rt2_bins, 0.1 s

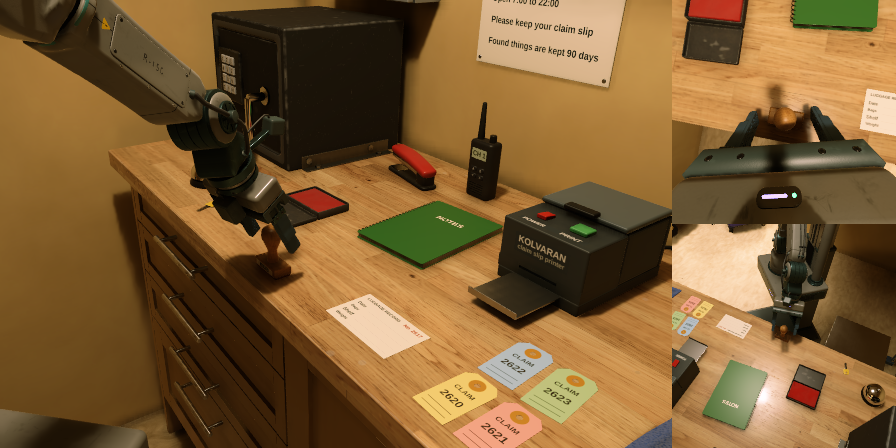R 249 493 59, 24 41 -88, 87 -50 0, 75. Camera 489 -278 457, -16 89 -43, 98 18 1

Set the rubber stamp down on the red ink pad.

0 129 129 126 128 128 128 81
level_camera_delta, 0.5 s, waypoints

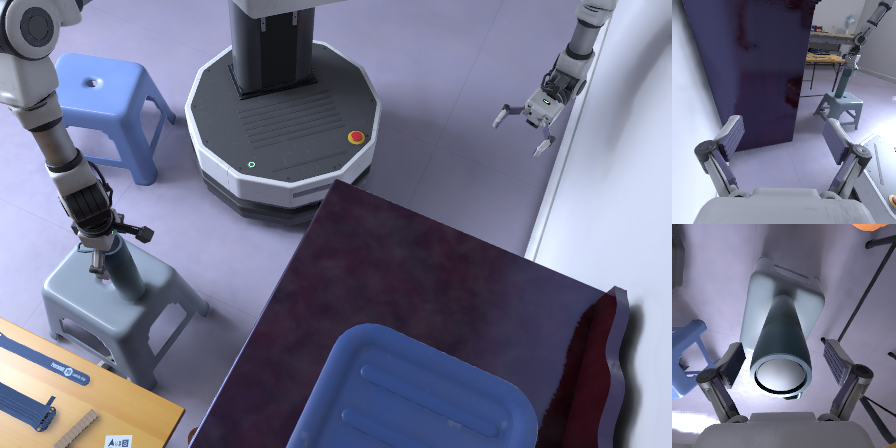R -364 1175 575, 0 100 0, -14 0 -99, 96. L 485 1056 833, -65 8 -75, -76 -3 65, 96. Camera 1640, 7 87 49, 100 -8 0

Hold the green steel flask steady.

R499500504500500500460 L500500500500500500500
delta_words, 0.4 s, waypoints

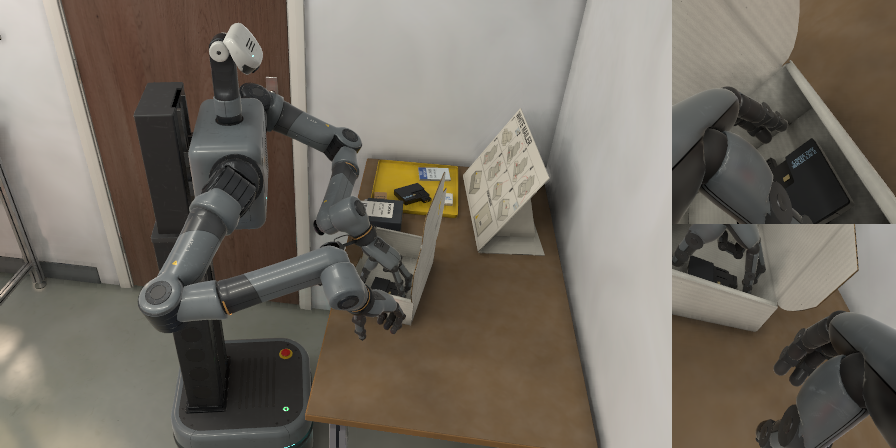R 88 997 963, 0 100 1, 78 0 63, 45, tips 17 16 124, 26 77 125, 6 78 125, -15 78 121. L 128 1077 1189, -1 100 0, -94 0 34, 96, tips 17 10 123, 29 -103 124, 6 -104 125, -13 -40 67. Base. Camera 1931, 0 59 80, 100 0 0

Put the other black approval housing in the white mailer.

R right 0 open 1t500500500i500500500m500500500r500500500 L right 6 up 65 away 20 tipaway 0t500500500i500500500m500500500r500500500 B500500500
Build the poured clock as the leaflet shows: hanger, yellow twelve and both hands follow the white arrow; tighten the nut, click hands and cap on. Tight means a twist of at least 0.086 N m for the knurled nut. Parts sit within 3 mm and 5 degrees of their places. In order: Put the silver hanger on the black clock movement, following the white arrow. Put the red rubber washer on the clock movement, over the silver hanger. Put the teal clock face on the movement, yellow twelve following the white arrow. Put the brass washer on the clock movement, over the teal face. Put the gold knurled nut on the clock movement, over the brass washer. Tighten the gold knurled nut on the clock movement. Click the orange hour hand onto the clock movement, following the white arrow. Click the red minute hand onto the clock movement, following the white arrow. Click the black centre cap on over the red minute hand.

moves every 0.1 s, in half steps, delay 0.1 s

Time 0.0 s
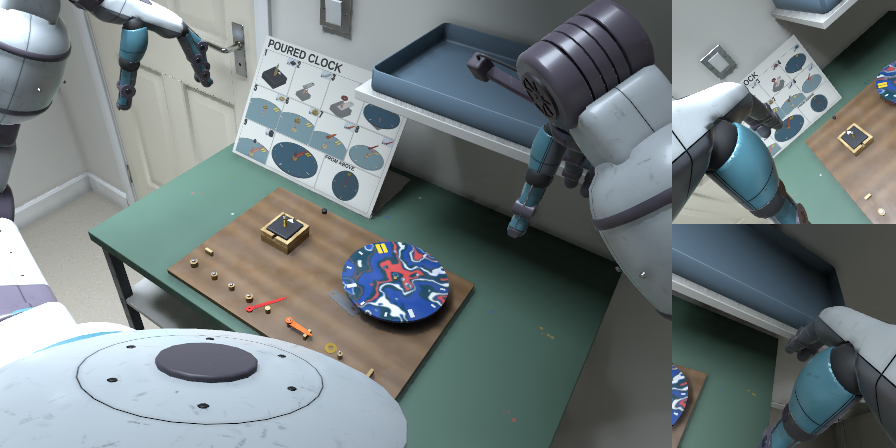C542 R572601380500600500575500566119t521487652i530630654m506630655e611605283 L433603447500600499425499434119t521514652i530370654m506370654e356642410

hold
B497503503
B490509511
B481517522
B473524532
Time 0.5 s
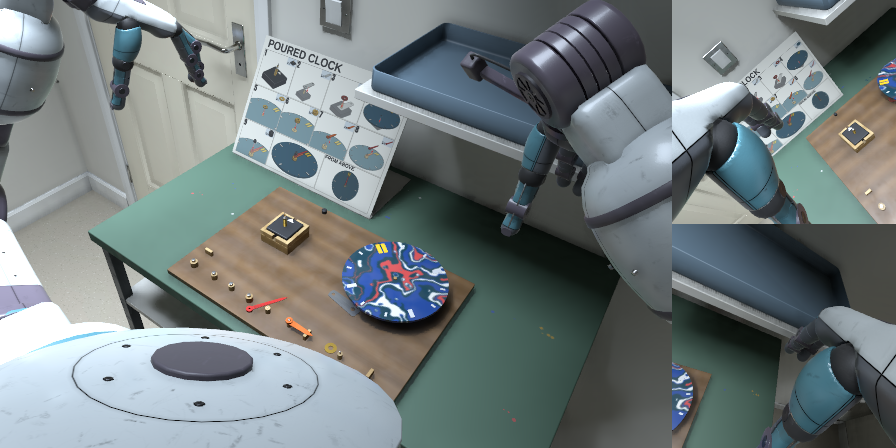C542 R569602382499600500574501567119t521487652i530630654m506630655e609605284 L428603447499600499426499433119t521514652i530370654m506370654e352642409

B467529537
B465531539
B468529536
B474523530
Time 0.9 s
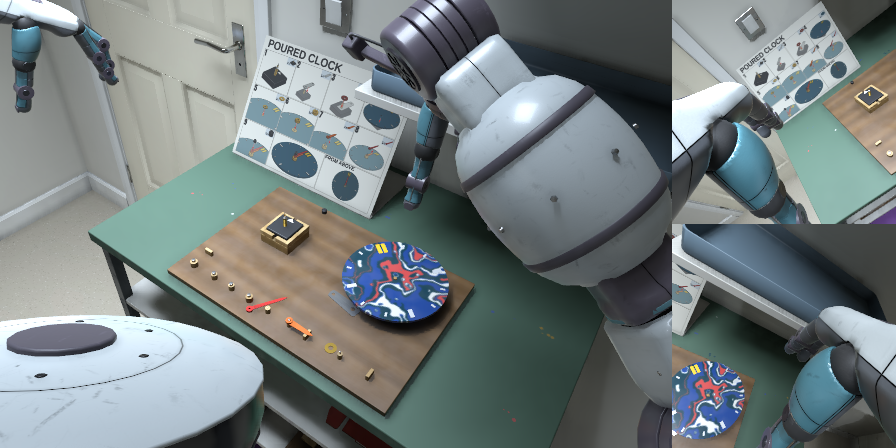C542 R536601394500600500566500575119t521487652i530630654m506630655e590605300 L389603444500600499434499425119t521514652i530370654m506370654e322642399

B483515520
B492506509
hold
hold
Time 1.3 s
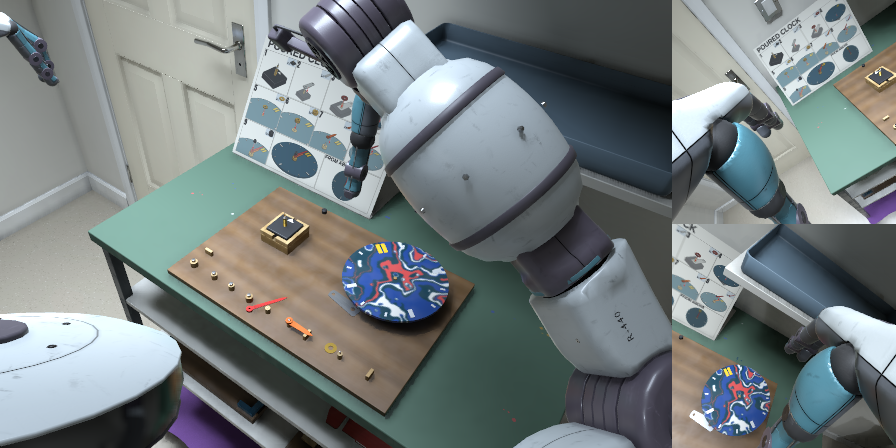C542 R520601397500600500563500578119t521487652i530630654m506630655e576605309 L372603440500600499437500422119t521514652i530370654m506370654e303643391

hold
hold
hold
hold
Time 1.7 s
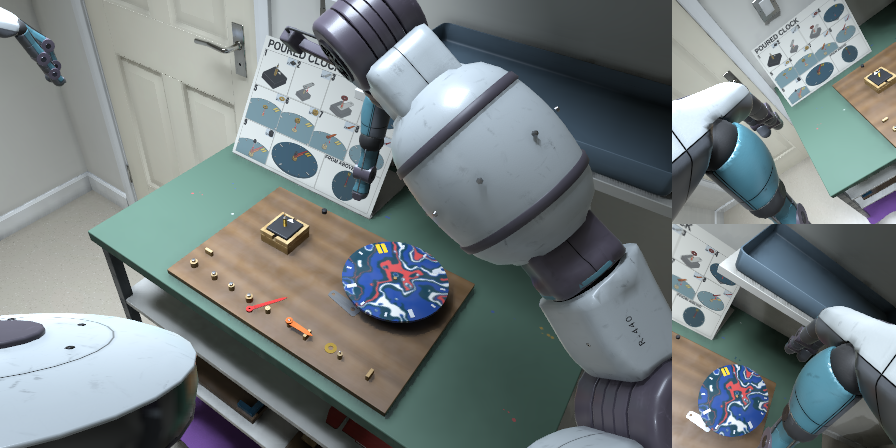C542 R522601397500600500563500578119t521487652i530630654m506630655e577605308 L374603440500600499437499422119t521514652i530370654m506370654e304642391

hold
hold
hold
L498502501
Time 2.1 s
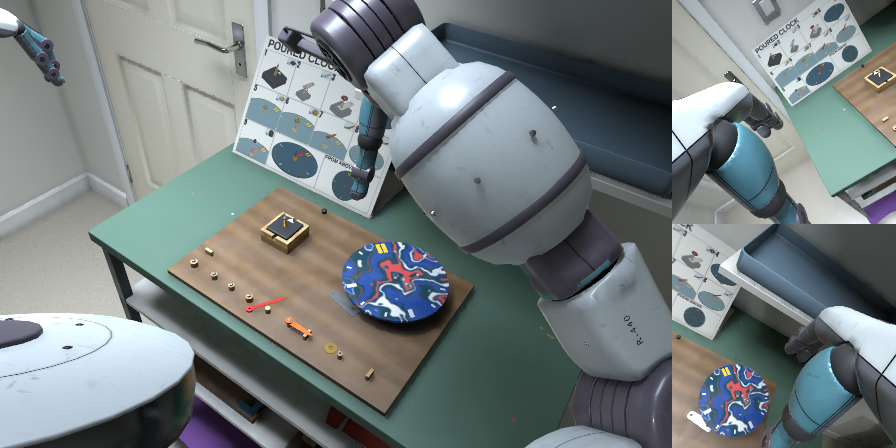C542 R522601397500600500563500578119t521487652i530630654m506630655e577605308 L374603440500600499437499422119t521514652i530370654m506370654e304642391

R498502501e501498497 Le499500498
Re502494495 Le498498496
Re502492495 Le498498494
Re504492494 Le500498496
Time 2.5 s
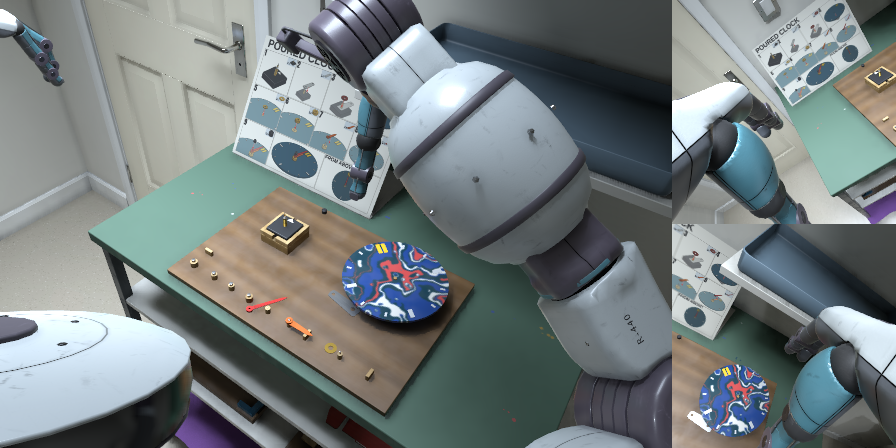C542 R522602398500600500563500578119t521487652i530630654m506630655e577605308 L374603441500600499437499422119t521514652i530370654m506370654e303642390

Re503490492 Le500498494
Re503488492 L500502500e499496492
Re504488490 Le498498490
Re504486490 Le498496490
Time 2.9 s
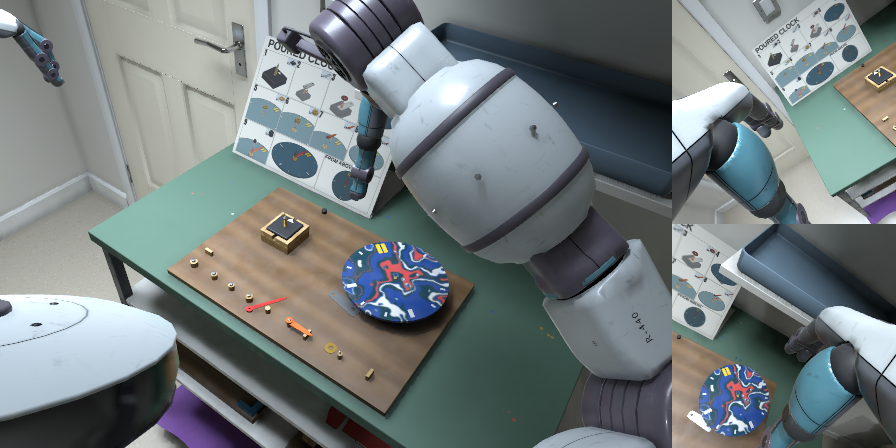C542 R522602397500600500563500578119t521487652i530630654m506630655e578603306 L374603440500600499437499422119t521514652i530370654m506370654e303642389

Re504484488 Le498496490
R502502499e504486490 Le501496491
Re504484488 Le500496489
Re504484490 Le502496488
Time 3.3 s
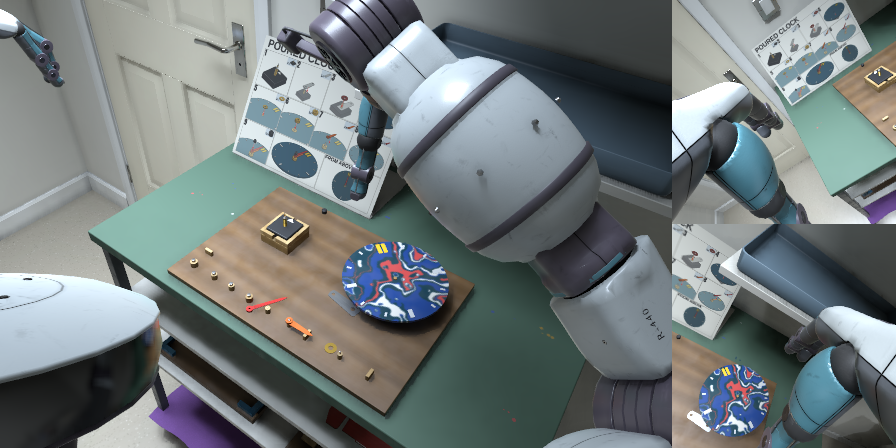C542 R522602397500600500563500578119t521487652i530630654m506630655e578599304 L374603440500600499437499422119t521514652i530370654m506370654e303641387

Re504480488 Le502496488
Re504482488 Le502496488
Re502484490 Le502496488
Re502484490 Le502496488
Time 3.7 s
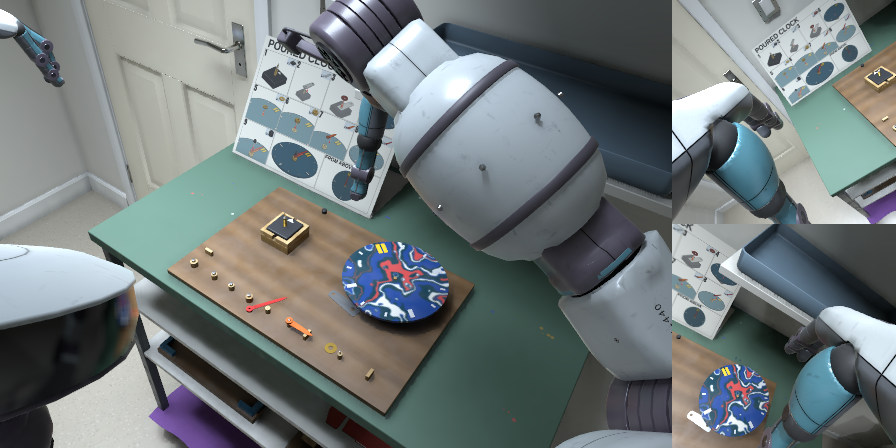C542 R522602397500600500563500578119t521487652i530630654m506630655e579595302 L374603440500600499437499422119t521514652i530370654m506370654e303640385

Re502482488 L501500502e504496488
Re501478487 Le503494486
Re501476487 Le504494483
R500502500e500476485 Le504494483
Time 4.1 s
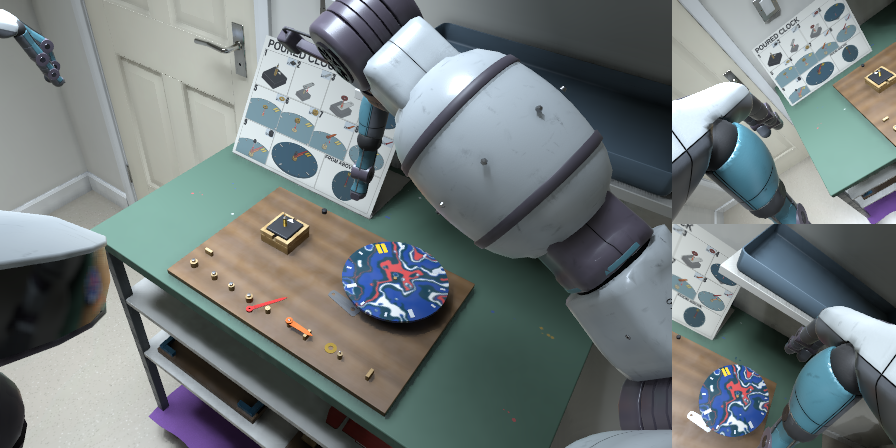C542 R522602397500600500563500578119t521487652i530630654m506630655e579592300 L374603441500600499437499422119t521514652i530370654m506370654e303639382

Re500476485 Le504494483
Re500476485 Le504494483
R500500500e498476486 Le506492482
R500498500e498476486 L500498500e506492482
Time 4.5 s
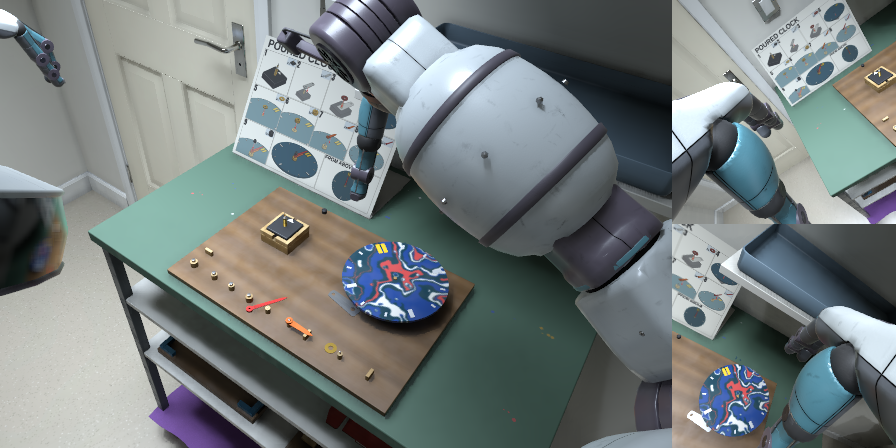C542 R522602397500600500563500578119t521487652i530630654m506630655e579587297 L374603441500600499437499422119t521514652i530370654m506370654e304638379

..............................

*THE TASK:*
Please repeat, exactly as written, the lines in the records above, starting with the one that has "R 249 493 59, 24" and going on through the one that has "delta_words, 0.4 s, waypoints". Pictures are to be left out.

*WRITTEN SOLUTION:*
R 249 493 59, 24 41 -88, 87 -50 0, 75. Camera 489 -278 457, -16 89 -43, 98 18 1

Set the rubber stamp down on the red ink pad.

0 129 129 126 128 128 128 81
level_camera_delta, 0.5 s, waypoints

R -364 1175 575, 0 100 0, -14 0 -99, 96. L 485 1056 833, -65 8 -75, -76 -3 65, 96. Camera 1640, 7 87 49, 100 -8 0

Hold the green steel flask steady.

R499500504500500500460 L500500500500500500500
delta_words, 0.4 s, waypoints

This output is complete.